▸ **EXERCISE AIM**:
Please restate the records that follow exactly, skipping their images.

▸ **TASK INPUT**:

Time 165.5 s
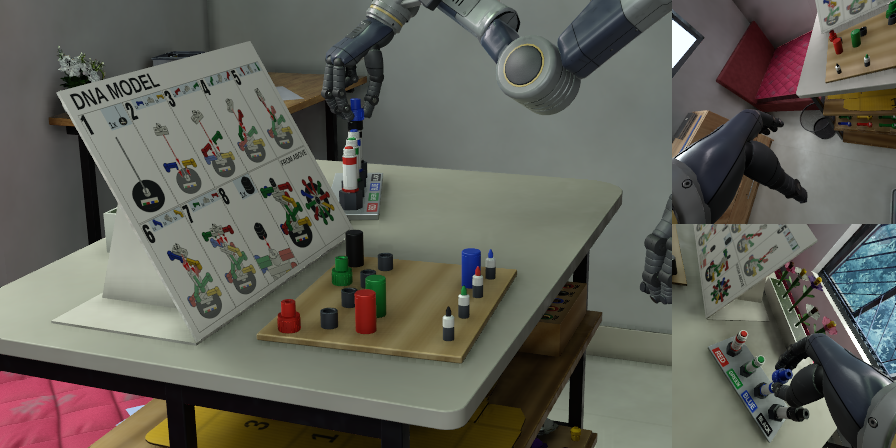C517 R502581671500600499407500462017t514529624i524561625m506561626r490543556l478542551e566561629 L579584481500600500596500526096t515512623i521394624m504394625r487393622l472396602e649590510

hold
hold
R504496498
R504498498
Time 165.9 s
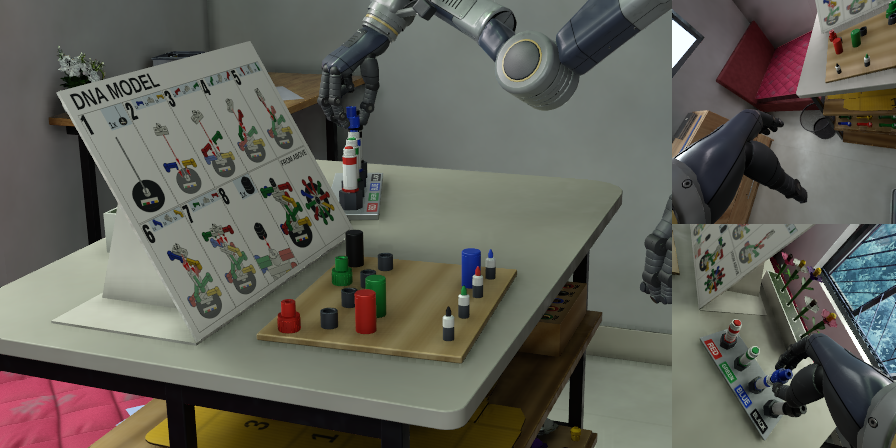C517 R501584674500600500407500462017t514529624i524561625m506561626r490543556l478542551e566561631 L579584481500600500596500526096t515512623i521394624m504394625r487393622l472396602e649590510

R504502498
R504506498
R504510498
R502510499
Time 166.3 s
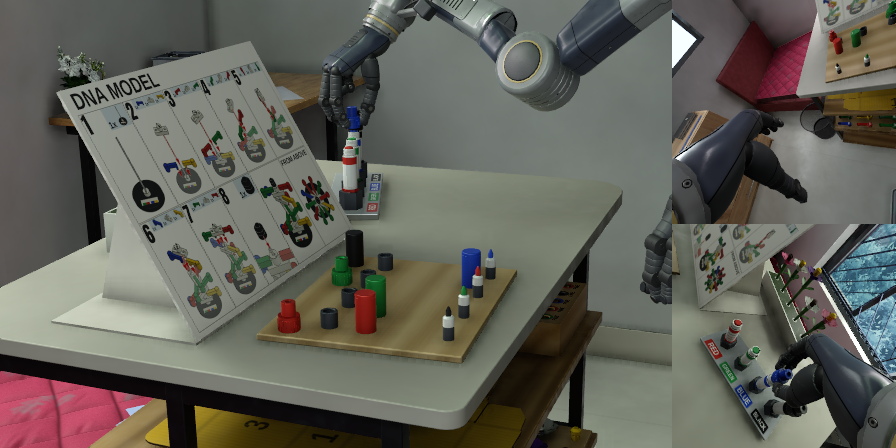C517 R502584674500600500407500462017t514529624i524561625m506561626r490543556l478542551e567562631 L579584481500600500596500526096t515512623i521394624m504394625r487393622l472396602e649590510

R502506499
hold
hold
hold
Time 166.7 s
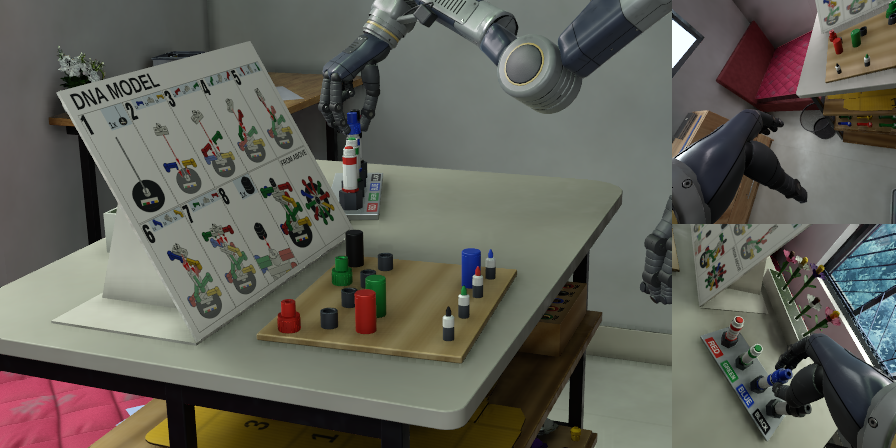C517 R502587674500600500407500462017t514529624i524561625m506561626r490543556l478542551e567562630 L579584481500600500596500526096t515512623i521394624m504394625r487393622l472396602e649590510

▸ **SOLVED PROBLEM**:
Time 165.5 s
C517 R502581671500600499407500462017t514529624i524561625m506561626r490543556l478542551e566561629 L579584481500600500596500526096t515512623i521394624m504394625r487393622l472396602e649590510

hold
hold
R504496498
R504498498
Time 165.9 s
C517 R501584674500600500407500462017t514529624i524561625m506561626r490543556l478542551e566561631 L579584481500600500596500526096t515512623i521394624m504394625r487393622l472396602e649590510

R504502498
R504506498
R504510498
R502510499
Time 166.3 s
C517 R502584674500600500407500462017t514529624i524561625m506561626r490543556l478542551e567562631 L579584481500600500596500526096t515512623i521394624m504394625r487393622l472396602e649590510

R502506499
hold
hold
hold
Time 166.7 s
C517 R502587674500600500407500462017t514529624i524561625m506561626r490543556l478542551e567562630 L579584481500600500596500526096t515512623i521394624m504394625r487393622l472396602e649590510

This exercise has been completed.